Per Federmacchine l'interruzione di Transizione 5.0 è un segnale preoccupate: l'appello affinché le imprese italiane non vengano abbandonate
È stata per Federmacchine e per l’intero comparto manifatturiero italiano una sorta di fulmine a ciel sereno l’interruzione improvvisa da parte del Ministero delle Imprese e del Made in Italy dell’erogazione dei fondi relativi al piano Transizione 5.0 che avrebbe dovuto aiutare il tessuto produttivo italiano a sostenere gli elevati costi per i progetti di ammodernamento digitale e ambientale: una situazione – denuncia il presidente di Federmacchine, Bruno Bettelli – incomprensibile e che ha gettato nell’incertezza le imprese che fanno parte dell’associazione.
Prima di arrivare al parere del presidente di Federmacchine, è utile ricordare che l’interruzione dei fondi della Transizione 5.0 è stato improvvisamente annunciato lo scorso 7 novembre con circa due mesi di anticipo rispetto alla scadenza naturale del piano ministeriale: il problema sembra essere legato alla necessità di allocare i fondi previsti verso altri progetti; oltre che – spiega in ministro Adolfo Urso – all’enorme quantità di domande che sono state presentate nell’ultimo periodo.

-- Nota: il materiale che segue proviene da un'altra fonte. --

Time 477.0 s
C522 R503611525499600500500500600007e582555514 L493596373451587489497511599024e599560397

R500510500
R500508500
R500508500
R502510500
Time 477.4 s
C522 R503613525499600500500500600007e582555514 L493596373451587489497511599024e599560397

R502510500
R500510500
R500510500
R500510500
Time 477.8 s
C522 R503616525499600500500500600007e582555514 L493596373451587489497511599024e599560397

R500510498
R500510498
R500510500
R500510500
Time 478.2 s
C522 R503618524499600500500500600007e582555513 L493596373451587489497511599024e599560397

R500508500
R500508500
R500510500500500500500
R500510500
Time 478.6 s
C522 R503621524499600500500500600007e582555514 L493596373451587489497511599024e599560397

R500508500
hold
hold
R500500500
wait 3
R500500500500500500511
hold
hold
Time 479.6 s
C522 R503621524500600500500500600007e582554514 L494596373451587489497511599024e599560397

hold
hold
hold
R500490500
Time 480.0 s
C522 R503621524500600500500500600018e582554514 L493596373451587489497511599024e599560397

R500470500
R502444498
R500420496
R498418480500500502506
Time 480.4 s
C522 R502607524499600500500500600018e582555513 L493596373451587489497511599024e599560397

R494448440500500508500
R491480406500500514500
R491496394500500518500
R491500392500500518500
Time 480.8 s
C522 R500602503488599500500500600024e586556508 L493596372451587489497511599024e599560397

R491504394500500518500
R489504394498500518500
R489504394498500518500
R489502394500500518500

Resta il fatto – da un lato – che fino al 31 dicembre si potrà comunque fare domanda per rientrare tra i destinatari di Transizione 5.0, ma affinché questo avvenga (dato l’esaurimento dei fondi) sarà necessario che un’impresa che ha fatto domanda prima del 7 novembre venga esclusa o ritiri la sua proposta; mentre lo stesso Urso ha assicurato – ed è anche la speranza di Federmacchine – di essere già al lavoro per trovare ulteriori risorse.
L’appello di Federmacchine: “Le imprese non devono essere lasciate sole dopo l’interruzione di Transizione 5.0”
Venendo a noi, secondo il presidente di Federmacchine Bruno Bettelli, la repentina e improvvisa interruzione del piano in un momento in cui le imprese stavano “pianificando e avviando investimenti” sulla base di Transizione 5.0 sarebbe un segnale – a dir poco – “preoccupante“: il problema, infatti, che una simile strategia rischia di compromettere “la fiducia” delle imprese che intendevano perseguire “la trasformazione digitale ed energetica” e che difficilmente parteciperanno ai prossimi progetti simili per via della paura di rimanere a mani vuote.

La richiesta di Federmacchine è che “vengano individuate” al più presto delle possibili soluzioni per continuare a garantire supporto e “copertura” alle imprese italiane, specialmente a quelle che hanno già avviato i loro progetti allocando risorse certe che avrebbero ottenuto i fondi di Transizione 5.0; tutto nel modo più “ordinato e continuo” possibile e con la dovuta “stabilità” legislativa; al fine ultimo di tutelare – innanzitutto – la “competitività del sistema manifatturiero“.